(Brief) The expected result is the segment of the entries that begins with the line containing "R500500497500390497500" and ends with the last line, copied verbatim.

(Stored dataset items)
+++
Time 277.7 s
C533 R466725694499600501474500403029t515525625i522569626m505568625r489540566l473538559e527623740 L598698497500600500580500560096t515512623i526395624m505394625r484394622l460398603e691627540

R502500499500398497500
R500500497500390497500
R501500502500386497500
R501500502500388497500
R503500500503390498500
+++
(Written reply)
R500500497500390497500
R501500502500386497500
R501500502500388497500
R503500500503390498500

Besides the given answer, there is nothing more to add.